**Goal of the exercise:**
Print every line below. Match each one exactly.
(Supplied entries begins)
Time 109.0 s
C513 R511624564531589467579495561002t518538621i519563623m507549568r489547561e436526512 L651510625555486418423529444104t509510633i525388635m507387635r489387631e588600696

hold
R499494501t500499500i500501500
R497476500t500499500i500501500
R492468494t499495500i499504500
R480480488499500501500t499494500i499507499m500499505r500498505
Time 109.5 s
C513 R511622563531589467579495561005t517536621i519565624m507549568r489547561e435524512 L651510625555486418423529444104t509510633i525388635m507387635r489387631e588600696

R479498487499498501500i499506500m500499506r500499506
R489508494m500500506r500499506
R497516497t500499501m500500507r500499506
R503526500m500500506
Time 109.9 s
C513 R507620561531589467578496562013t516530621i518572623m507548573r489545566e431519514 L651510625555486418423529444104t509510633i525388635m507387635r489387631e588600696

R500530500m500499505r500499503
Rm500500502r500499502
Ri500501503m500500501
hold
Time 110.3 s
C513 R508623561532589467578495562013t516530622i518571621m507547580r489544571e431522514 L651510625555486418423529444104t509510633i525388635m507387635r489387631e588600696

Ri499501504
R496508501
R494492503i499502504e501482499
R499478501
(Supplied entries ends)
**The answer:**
Time 109.0 s
C513 R511624564531589467579495561002t518538621i519563623m507549568r489547561e436526512 L651510625555486418423529444104t509510633i525388635m507387635r489387631e588600696

hold
R499494501t500499500i500501500
R497476500t500499500i500501500
R492468494t499495500i499504500
R480480488499500501500t499494500i499507499m500499505r500498505
Time 109.5 s
C513 R511622563531589467579495561005t517536621i519565624m507549568r489547561e435524512 L651510625555486418423529444104t509510633i525388635m507387635r489387631e588600696

R479498487499498501500i499506500m500499506r500499506
R489508494m500500506r500499506
R497516497t500499501m500500507r500499506
R503526500m500500506
Time 109.9 s
C513 R507620561531589467578496562013t516530621i518572623m507548573r489545566e431519514 L651510625555486418423529444104t509510633i525388635m507387635r489387631e588600696

R500530500m500499505r500499503
Rm500500502r500499502
Ri500501503m500500501
hold
Time 110.3 s
C513 R508623561532589467578495562013t516530622i518571621m507547580r489544571e431522514 L651510625555486418423529444104t509510633i525388635m507387635r489387631e588600696

Ri499501504
R496508501
R494492503i499502504e501482499
R499478501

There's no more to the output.